The Weather Channel used to be wall-to-wall weather forecasts. Now it's filled with programs that sometimes strain to relate themselves to weather and movies that have little to do with weather. It has Al Roker doing whatever he does in the morning and a lot of just straight news at times. The weather seems to be an afterthought.

Years ago, The Nashville Network changed it's name to TNN and changed it's programming to be less country specific. It later became Spike TV.

Outdoor Life Network picked up the Tour De France and since it was an outdoor sporing event it still made some sense. Later it added Hockey. When it did and it became more of a sports network, they changed the name of the channel to Versus.

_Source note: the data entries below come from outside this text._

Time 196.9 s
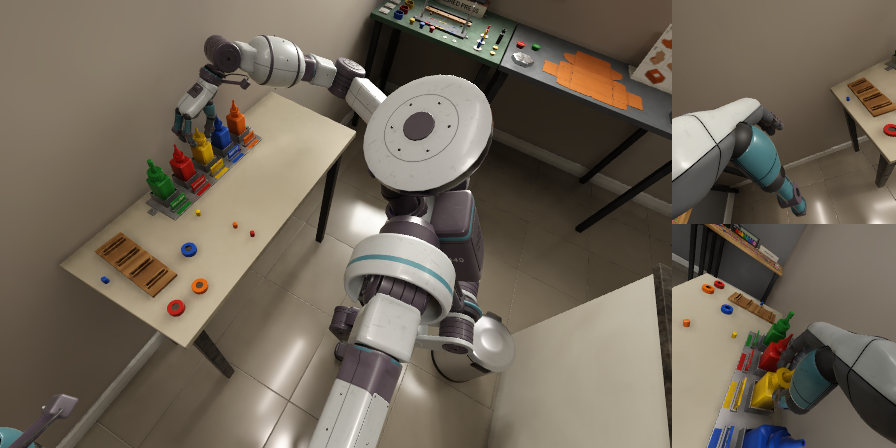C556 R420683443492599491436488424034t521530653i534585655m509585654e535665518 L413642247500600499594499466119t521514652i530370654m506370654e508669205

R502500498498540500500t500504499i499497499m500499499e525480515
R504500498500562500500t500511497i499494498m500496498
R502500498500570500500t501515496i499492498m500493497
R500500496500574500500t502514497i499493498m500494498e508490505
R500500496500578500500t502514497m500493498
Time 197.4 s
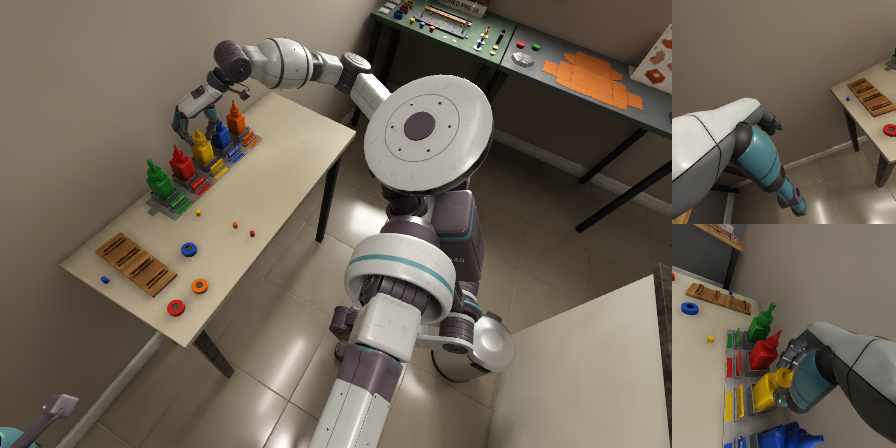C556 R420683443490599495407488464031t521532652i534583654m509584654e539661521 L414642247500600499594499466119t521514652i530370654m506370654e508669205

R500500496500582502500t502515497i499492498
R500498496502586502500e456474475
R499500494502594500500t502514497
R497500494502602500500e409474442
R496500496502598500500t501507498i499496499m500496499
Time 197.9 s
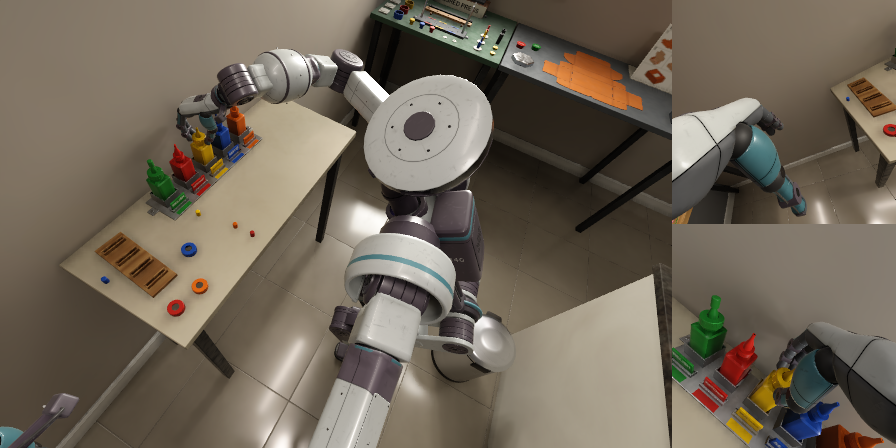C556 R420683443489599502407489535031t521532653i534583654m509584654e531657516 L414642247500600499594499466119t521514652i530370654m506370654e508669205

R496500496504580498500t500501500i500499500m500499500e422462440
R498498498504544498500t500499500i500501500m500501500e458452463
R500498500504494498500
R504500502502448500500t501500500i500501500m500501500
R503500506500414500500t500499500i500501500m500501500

My question is this: why is it so hard for channels like TV Land, TV Guide and The weather channel to admit they don't want to be what their names suggest anymore? Why can't they do what TNN and OLN did? Change their name and just move on to what they want to be. To me, it's almost like false advertising for the weather channel to call themselves that anymore. Rename and move on.
 
(See also:

MTV - Music Television
CMT - Country Music Television
VH1 - (Music) Video Hits One)
 
SyFy is the last example of a channel rebranding itself. It doesn't directly correlate to science fiction anymore. Hmmmm! :(
 
They are all rapidly becoming different versions of the same thing. And, not only is that sad, but it's horrible news for those of us who value the ability of the marketplace to deliver variety as part of the value obtained from paying for cable/satellite TV. Clearly I am not the only one to notice this taking place and I doubt that everyone here is too "old" for advertisers to worry about.

There are a few holdouts, to be sure. Discovery, Science Channel, History/History Int'l, Nat Geo, and HGTV come to mind. But even those are - at times - more watered-down than they should be.
 
Program directors who pop out of some university with a degree in Marketing Communications
who think they are smarter than ANYONE who has EVER worked in the business since
Philo Farnsworth powered up his first vacuum tube.
 
i do agree with the other posters. everything is getting ruined. they are some channels theat are still good. not many.
 
tested said:
The Weather Channel used to be wall-to-wall weather forecasts. Now it's filled with programs that sometimes strain to relate themselves to weather and movies that have little to do with weather. It has Al Roker doing whatever he does in the morning and a lot of just straight news at times. The weather seems to be an afterthought.

The internet has more/less made The Weather Channel obsolete. People want the weather, for many of them its to go online and find out. Same reason why many radio station announcers no longer do weather forcasts or even traffic/sports scores. Rather than doing such things they just tell their listeners to check it out online while on the air in its place is the announcer talking about their bipolar meds or what had happened last night on American Idol. For the Weather Channel its to offer movies..and Al Roker. But "the Weather Channel" is a brand and I am sure NBC wants to milk it as much as possible for the time being.
 
tested said:
Outdoor Life Network picked up the Tour De France and since it was an outdoor sporing event it still made some sense. Later it added Hockey. When it did and it became more of a sports network, they changed the name of the channel to Versus.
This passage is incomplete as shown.